CREATING A 2x2 CUBE SOLVER IN JAVA | PART 1/2: THE A* ALGORITHM |

Welcome to the code tutorial for solving the 2x2 Rubik's Cube! (The baby cube) If you're a coding enthusiast or simply curious about algorithmic problem-solving, you've come to the right place. In this guide, we'll explore the world of solving Rubik's Cube using code. From understanding the underlying principles of the cube to implementing efficient algorithms, we'll walk you through the step-by-step process of creating a 2x2 Rubik's Cube solver program. Whether you're a beginner or an experienced programmer, this tutorial will equip you with the knowledge and tools to tackle this intriguing puzzle programmatically. Let's dive into the exciting world of coding and conquer the Rubik's Cube together! 

Side note-1: I am just trash at programming so I started off with a 2x2 solver, but hey, the 3x3 solver will be coming soon.

Firstly, let's learn how Rubik's cube notation works: 

Side Note-2: For double notations (half turns) like R2, L2, etc. we will be using R R and L L respectively and so on.

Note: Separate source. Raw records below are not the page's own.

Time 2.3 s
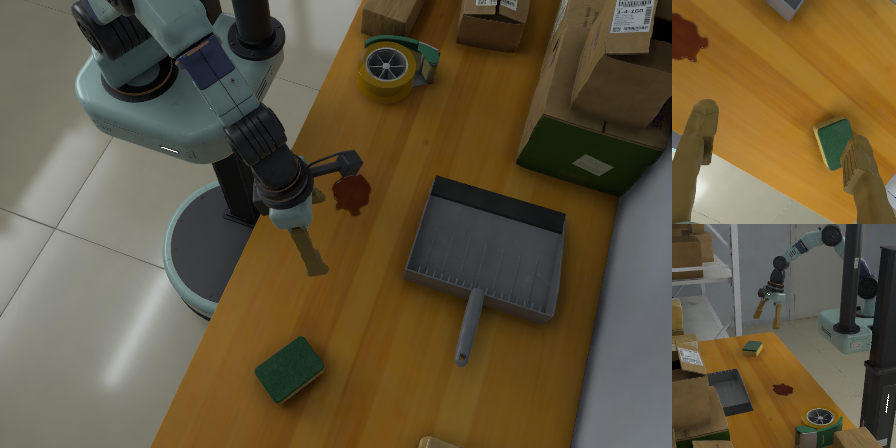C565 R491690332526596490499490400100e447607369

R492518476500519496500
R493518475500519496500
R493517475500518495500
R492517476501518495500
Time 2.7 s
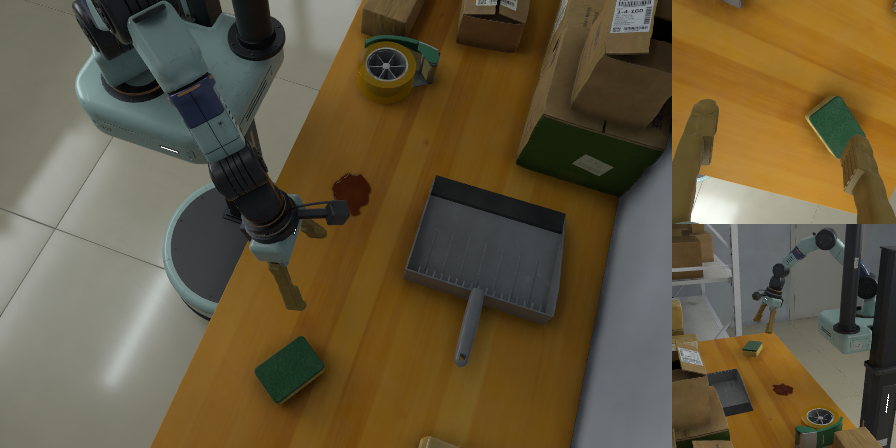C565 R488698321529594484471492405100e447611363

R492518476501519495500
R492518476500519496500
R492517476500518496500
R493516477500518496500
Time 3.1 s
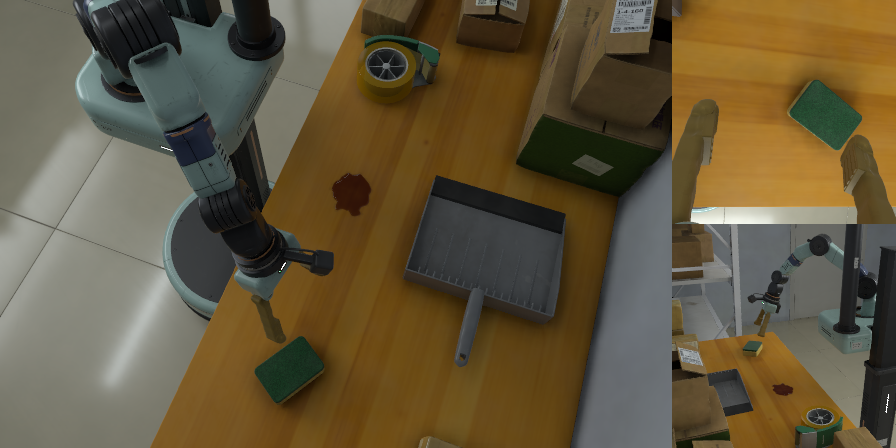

Understanding the A* Algorithm: The A* algorithm is a popular search algorithm widely used in pathfinding and puzzle-solving scenarios. It intelligently explores possible paths to find the most optimal solution. The algorithm utilizes a heuristic evaluation function, which estimates the cost from the current state to the goal state. By combining the cost function with a priority queue, A* ensures efficient exploration of the search space.

Applying the A* Algorithm to the 2x2 Rubik's Cube: The 2x2 Rubik's Cube, also known as the Pocket Cube, has eight corner pieces that can be rearranged in various ways. Each corner can be rotated 90 degrees clockwise or counterclockwise. Although simpler than its larger counterpart, the Pocket Cube still presents a non-trivial challenge.

To apply the A* algorithm to solve the 2x2 Rubik's Cube, we need to define the state space, the goal state, and the heuristic function. In this case, the state space represents the different possible configurations of the cube, and the goal state is simply the solved configuration.

Heuristic Function: The heuristic function is crucial for guiding the A* algorithm towards the goal state efficiently. For the 2x2 Rubik's Cube, an effective heuristic function could be the count of misplaced corner pieces. This heuristic estimates the number of moves required to reach the goal state. While this heuristic is not admissible (it may overestimate the actual cost), it still provides a good approximation and allows for efficient exploration of the search space.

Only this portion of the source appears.